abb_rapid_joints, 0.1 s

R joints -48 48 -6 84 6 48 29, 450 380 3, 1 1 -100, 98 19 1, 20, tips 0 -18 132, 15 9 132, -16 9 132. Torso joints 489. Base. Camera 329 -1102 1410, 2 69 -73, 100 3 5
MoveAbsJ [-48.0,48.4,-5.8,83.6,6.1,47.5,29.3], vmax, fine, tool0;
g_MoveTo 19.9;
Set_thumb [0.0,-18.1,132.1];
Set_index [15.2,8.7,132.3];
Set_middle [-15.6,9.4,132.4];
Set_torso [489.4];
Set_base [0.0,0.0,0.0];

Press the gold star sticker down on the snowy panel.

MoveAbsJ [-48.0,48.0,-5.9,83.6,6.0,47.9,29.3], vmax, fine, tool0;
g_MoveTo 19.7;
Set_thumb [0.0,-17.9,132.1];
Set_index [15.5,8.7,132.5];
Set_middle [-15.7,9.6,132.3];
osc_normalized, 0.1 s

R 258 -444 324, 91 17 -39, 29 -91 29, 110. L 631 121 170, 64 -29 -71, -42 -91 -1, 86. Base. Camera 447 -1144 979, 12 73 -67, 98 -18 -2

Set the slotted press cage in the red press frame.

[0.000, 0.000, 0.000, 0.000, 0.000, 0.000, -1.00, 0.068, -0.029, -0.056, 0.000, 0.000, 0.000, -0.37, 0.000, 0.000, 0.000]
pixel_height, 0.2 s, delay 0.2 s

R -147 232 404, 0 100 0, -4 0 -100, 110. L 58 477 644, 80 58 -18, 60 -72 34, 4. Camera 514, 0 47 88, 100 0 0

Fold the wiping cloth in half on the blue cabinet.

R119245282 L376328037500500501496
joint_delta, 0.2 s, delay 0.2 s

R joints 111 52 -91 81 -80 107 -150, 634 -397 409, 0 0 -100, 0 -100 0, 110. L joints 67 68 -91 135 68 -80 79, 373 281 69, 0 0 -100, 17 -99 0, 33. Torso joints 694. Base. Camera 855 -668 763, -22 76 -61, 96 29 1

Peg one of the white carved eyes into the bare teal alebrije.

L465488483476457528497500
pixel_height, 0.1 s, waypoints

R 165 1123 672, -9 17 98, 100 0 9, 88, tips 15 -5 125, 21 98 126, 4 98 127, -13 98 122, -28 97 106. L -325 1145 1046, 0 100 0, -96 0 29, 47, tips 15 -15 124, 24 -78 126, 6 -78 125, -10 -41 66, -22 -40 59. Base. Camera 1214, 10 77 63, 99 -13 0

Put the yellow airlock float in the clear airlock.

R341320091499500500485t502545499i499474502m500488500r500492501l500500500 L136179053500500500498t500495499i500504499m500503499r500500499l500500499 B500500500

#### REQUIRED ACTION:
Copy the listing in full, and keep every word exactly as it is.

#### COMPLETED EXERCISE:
abb_rapid_joints, 0.1 s

R joints -48 48 -6 84 6 48 29, 450 380 3, 1 1 -100, 98 19 1, 20, tips 0 -18 132, 15 9 132, -16 9 132. Torso joints 489. Base. Camera 329 -1102 1410, 2 69 -73, 100 3 5
MoveAbsJ [-48.0,48.4,-5.8,83.6,6.1,47.5,29.3], vmax, fine, tool0;
g_MoveTo 19.9;
Set_thumb [0.0,-18.1,132.1];
Set_index [15.2,8.7,132.3];
Set_middle [-15.6,9.4,132.4];
Set_torso [489.4];
Set_base [0.0,0.0,0.0];

Press the gold star sticker down on the snowy panel.

MoveAbsJ [-48.0,48.0,-5.9,83.6,6.0,47.9,29.3], vmax, fine, tool0;
g_MoveTo 19.7;
Set_thumb [0.0,-17.9,132.1];
Set_index [15.5,8.7,132.5];
Set_middle [-15.7,9.6,132.3];
osc_normalized, 0.1 s

R 258 -444 324, 91 17 -39, 29 -91 29, 110. L 631 121 170, 64 -29 -71, -42 -91 -1, 86. Base. Camera 447 -1144 979, 12 73 -67, 98 -18 -2

Set the slotted press cage in the red press frame.

[0.000, 0.000, 0.000, 0.000, 0.000, 0.000, -1.00, 0.068, -0.029, -0.056, 0.000, 0.000, 0.000, -0.37, 0.000, 0.000, 0.000]
pixel_height, 0.2 s, delay 0.2 s

R -147 232 404, 0 100 0, -4 0 -100, 110. L 58 477 644, 80 58 -18, 60 -72 34, 4. Camera 514, 0 47 88, 100 0 0

Fold the wiping cloth in half on the blue cabinet.

R119245282 L376328037500500501496
joint_delta, 0.2 s, delay 0.2 s

R joints 111 52 -91 81 -80 107 -150, 634 -397 409, 0 0 -100, 0 -100 0, 110. L joints 67 68 -91 135 68 -80 79, 373 281 69, 0 0 -100, 17 -99 0, 33. Torso joints 694. Base. Camera 855 -668 763, -22 76 -61, 96 29 1

Peg one of the white carved eyes into the bare teal alebrije.

L465488483476457528497500
pixel_height, 0.1 s, waypoints

R 165 1123 672, -9 17 98, 100 0 9, 88, tips 15 -5 125, 21 98 126, 4 98 127, -13 98 122, -28 97 106. L -325 1145 1046, 0 100 0, -96 0 29, 47, tips 15 -15 124, 24 -78 126, 6 -78 125, -10 -41 66, -22 -40 59. Base. Camera 1214, 10 77 63, 99 -13 0

Put the yellow airlock float in the clear airlock.

R341320091499500500485t502545499i499474502m500488500r500492501l500500500 L136179053500500500498t500495499i500504499m500503499r500500499l500500499 B500500500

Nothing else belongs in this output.